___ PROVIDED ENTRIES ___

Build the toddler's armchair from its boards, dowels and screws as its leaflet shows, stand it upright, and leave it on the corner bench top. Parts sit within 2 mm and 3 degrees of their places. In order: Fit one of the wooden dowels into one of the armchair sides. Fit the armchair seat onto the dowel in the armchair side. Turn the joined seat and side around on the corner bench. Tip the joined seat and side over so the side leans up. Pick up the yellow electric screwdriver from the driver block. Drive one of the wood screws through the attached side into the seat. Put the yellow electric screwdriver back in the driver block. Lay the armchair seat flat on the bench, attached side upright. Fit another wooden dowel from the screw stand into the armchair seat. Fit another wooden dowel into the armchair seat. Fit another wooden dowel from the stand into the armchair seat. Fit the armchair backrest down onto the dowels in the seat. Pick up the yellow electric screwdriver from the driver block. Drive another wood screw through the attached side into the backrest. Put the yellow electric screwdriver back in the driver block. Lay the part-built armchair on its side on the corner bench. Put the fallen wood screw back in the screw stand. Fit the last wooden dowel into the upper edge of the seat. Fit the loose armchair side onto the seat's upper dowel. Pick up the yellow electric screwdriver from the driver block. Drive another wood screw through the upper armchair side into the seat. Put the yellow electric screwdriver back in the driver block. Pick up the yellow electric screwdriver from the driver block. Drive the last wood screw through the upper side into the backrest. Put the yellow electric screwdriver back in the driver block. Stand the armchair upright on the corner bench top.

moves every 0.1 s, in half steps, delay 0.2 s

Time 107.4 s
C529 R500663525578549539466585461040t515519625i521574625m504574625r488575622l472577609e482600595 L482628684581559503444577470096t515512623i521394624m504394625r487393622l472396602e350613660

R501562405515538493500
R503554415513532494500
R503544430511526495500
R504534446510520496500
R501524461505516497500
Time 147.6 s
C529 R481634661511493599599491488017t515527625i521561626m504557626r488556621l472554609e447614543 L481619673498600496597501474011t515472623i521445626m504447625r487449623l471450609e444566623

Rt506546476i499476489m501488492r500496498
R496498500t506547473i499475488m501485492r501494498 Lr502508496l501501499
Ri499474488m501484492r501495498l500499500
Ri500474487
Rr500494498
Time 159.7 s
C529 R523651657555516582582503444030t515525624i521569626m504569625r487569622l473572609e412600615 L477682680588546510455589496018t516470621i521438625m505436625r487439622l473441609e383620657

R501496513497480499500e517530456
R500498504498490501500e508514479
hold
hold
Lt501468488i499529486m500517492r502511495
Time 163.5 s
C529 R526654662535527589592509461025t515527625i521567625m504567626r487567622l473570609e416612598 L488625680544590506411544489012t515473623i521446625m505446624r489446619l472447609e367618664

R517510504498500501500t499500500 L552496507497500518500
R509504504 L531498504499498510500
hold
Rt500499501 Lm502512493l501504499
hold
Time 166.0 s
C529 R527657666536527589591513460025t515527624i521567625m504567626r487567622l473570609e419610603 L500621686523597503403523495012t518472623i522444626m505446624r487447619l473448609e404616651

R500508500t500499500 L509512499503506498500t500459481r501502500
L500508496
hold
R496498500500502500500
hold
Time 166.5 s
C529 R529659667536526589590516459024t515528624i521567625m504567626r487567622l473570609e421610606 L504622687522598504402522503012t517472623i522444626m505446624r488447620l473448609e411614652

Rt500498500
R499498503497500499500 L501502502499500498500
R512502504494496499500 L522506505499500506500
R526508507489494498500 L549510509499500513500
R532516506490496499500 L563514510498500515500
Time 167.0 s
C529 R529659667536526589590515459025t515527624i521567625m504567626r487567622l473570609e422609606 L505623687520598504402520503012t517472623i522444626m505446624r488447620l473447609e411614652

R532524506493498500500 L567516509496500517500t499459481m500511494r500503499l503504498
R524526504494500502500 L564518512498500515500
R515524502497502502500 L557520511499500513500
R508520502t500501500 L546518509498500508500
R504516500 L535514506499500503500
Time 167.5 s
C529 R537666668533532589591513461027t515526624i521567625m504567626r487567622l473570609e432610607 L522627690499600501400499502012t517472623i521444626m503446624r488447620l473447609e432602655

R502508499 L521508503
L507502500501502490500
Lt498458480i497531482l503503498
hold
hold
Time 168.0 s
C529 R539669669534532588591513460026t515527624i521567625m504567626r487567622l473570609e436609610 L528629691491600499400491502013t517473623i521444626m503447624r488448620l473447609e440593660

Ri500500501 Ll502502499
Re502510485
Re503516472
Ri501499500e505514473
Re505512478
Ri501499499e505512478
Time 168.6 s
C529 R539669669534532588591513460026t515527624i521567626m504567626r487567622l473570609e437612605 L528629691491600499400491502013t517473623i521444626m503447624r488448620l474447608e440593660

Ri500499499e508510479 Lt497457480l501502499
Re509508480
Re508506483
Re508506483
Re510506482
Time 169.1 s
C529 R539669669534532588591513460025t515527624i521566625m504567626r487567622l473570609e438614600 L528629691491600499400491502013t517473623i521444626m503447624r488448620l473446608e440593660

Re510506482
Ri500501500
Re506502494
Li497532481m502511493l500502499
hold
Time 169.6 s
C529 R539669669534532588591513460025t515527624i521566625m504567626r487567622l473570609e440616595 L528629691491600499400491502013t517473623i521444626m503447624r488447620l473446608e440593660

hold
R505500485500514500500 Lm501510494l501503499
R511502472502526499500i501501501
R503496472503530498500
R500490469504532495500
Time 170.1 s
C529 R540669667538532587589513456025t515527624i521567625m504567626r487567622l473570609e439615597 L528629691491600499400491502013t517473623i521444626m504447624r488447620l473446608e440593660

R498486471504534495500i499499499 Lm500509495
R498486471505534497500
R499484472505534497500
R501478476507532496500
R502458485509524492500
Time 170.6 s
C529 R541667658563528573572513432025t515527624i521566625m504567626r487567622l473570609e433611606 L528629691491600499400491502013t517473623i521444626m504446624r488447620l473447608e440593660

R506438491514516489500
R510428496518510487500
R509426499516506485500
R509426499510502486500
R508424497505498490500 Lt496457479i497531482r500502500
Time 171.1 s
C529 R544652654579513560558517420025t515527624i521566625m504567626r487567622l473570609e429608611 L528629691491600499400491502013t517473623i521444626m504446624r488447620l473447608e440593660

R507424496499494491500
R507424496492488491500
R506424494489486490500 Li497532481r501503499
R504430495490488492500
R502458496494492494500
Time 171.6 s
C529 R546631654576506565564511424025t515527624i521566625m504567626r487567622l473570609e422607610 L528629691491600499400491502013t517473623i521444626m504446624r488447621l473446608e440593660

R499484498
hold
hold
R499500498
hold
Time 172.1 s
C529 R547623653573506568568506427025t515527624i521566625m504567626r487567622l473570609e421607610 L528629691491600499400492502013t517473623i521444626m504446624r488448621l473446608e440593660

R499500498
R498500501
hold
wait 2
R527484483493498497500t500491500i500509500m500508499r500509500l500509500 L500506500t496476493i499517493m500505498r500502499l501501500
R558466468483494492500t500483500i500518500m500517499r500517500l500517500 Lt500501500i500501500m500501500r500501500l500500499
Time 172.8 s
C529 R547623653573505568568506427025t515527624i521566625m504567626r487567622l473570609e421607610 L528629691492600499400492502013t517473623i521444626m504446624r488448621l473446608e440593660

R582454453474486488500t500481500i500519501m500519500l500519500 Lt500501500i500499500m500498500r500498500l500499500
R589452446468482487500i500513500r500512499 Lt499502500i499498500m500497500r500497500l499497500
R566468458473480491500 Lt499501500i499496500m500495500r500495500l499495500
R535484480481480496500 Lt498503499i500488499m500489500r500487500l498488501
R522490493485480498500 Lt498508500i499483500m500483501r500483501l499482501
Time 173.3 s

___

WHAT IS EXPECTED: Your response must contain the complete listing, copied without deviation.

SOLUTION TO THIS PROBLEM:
Build the toddler's armchair from its boards, dowels and screws as its leaflet shows, stand it upright, and leave it on the corner bench top. Parts sit within 2 mm and 3 degrees of their places. In order: Fit one of the wooden dowels into one of the armchair sides. Fit the armchair seat onto the dowel in the armchair side. Turn the joined seat and side around on the corner bench. Tip the joined seat and side over so the side leans up. Pick up the yellow electric screwdriver from the driver block. Drive one of the wood screws through the attached side into the seat. Put the yellow electric screwdriver back in the driver block. Lay the armchair seat flat on the bench, attached side upright. Fit another wooden dowel from the screw stand into the armchair seat. Fit another wooden dowel into the armchair seat. Fit another wooden dowel from the stand into the armchair seat. Fit the armchair backrest down onto the dowels in the seat. Pick up the yellow electric screwdriver from the driver block. Drive another wood screw through the attached side into the backrest. Put the yellow electric screwdriver back in the driver block. Lay the part-built armchair on its side on the corner bench. Put the fallen wood screw back in the screw stand. Fit the last wooden dowel into the upper edge of the seat. Fit the loose armchair side onto the seat's upper dowel. Pick up the yellow electric screwdriver from the driver block. Drive another wood screw through the upper armchair side into the seat. Put the yellow electric screwdriver back in the driver block. Pick up the yellow electric screwdriver from the driver block. Drive the last wood screw through the upper side into the backrest. Put the yellow electric screwdriver back in the driver block. Stand the armchair upright on the corner bench top.

moves every 0.1 s, in half steps, delay 0.2 s

Time 107.4 s
C529 R500663525578549539466585461040t515519625i521574625m504574625r488575622l472577609e482600595 L482628684581559503444577470096t515512623i521394624m504394625r487393622l472396602e350613660

R501562405515538493500
R503554415513532494500
R503544430511526495500
R504534446510520496500
R501524461505516497500
Time 147.6 s
C529 R481634661511493599599491488017t515527625i521561626m504557626r488556621l472554609e447614543 L481619673498600496597501474011t515472623i521445626m504447625r487449623l471450609e444566623

Rt506546476i499476489m501488492r500496498
R496498500t506547473i499475488m501485492r501494498 Lr502508496l501501499
Ri499474488m501484492r501495498l500499500
Ri500474487
Rr500494498
Time 159.7 s
C529 R523651657555516582582503444030t515525624i521569626m504569625r487569622l473572609e412600615 L477682680588546510455589496018t516470621i521438625m505436625r487439622l473441609e383620657

R501496513497480499500e517530456
R500498504498490501500e508514479
hold
hold
Lt501468488i499529486m500517492r502511495
Time 163.5 s
C529 R526654662535527589592509461025t515527625i521567625m504567626r487567622l473570609e416612598 L488625680544590506411544489012t515473623i521446625m505446624r489446619l472447609e367618664

R517510504498500501500t499500500 L552496507497500518500
R509504504 L531498504499498510500
hold
Rt500499501 Lm502512493l501504499
hold
Time 166.0 s
C529 R527657666536527589591513460025t515527624i521567625m504567626r487567622l473570609e419610603 L500621686523597503403523495012t518472623i522444626m505446624r487447619l473448609e404616651

R500508500t500499500 L509512499503506498500t500459481r501502500
L500508496
hold
R496498500500502500500
hold
Time 166.5 s
C529 R529659667536526589590516459024t515528624i521567625m504567626r487567622l473570609e421610606 L504622687522598504402522503012t517472623i522444626m505446624r488447620l473448609e411614652

Rt500498500
R499498503497500499500 L501502502499500498500
R512502504494496499500 L522506505499500506500
R526508507489494498500 L549510509499500513500
R532516506490496499500 L563514510498500515500
Time 167.0 s
C529 R529659667536526589590515459025t515527624i521567625m504567626r487567622l473570609e422609606 L505623687520598504402520503012t517472623i522444626m505446624r488447620l473447609e411614652

R532524506493498500500 L567516509496500517500t499459481m500511494r500503499l503504498
R524526504494500502500 L564518512498500515500
R515524502497502502500 L557520511499500513500
R508520502t500501500 L546518509498500508500
R504516500 L535514506499500503500
Time 167.5 s
C529 R537666668533532589591513461027t515526624i521567625m504567626r487567622l473570609e432610607 L522627690499600501400499502012t517472623i521444626m503446624r488447620l473447609e432602655

R502508499 L521508503
L507502500501502490500
Lt498458480i497531482l503503498
hold
hold
Time 168.0 s
C529 R539669669534532588591513460026t515527624i521567625m504567626r487567622l473570609e436609610 L528629691491600499400491502013t517473623i521444626m503447624r488448620l473447609e440593660

Ri500500501 Ll502502499
Re502510485
Re503516472
Ri501499500e505514473
Re505512478
Ri501499499e505512478
Time 168.6 s
C529 R539669669534532588591513460026t515527624i521567626m504567626r487567622l473570609e437612605 L528629691491600499400491502013t517473623i521444626m503447624r488448620l474447608e440593660

Ri500499499e508510479 Lt497457480l501502499
Re509508480
Re508506483
Re508506483
Re510506482
Time 169.1 s
C529 R539669669534532588591513460025t515527624i521566625m504567626r487567622l473570609e438614600 L528629691491600499400491502013t517473623i521444626m503447624r488448620l473446608e440593660

Re510506482
Ri500501500
Re506502494
Li497532481m502511493l500502499
hold
Time 169.6 s
C529 R539669669534532588591513460025t515527624i521566625m504567626r487567622l473570609e440616595 L528629691491600499400491502013t517473623i521444626m503447624r488447620l473446608e440593660

hold
R505500485500514500500 Lm501510494l501503499
R511502472502526499500i501501501
R503496472503530498500
R500490469504532495500
Time 170.1 s
C529 R540669667538532587589513456025t515527624i521567625m504567626r487567622l473570609e439615597 L528629691491600499400491502013t517473623i521444626m504447624r488447620l473446608e440593660

R498486471504534495500i499499499 Lm500509495
R498486471505534497500
R499484472505534497500
R501478476507532496500
R502458485509524492500
Time 170.6 s
C529 R541667658563528573572513432025t515527624i521566625m504567626r487567622l473570609e433611606 L528629691491600499400491502013t517473623i521444626m504446624r488447620l473447608e440593660

R506438491514516489500
R510428496518510487500
R509426499516506485500
R509426499510502486500
R508424497505498490500 Lt496457479i497531482r500502500
Time 171.1 s
C529 R544652654579513560558517420025t515527624i521566625m504567626r487567622l473570609e429608611 L528629691491600499400491502013t517473623i521444626m504446624r488447620l473447608e440593660

R507424496499494491500
R507424496492488491500
R506424494489486490500 Li497532481r501503499
R504430495490488492500
R502458496494492494500
Time 171.6 s
C529 R546631654576506565564511424025t515527624i521566625m504567626r487567622l473570609e422607610 L528629691491600499400491502013t517473623i521444626m504446624r488447621l473446608e440593660

R499484498
hold
hold
R499500498
hold
Time 172.1 s
C529 R547623653573506568568506427025t515527624i521566625m504567626r487567622l473570609e421607610 L528629691491600499400492502013t517473623i521444626m504446624r488448621l473446608e440593660

R499500498
R498500501
hold
wait 2
R527484483493498497500t500491500i500509500m500508499r500509500l500509500 L500506500t496476493i499517493m500505498r500502499l501501500
R558466468483494492500t500483500i500518500m500517499r500517500l500517500 Lt500501500i500501500m500501500r500501500l500500499
Time 172.8 s
C529 R547623653573505568568506427025t515527624i521566625m504567626r487567622l473570609e421607610 L528629691492600499400492502013t517473623i521444626m504446624r488448621l473446608e440593660

R582454453474486488500t500481500i500519501m500519500l500519500 Lt500501500i500499500m500498500r500498500l500499500
R589452446468482487500i500513500r500512499 Lt499502500i499498500m500497500r500497500l499497500
R566468458473480491500 Lt499501500i499496500m500495500r500495500l499495500
R535484480481480496500 Lt498503499i500488499m500489500r500487500l498488501
R522490493485480498500 Lt498508500i499483500m500483501r500483501l499482501
Time 173.3 s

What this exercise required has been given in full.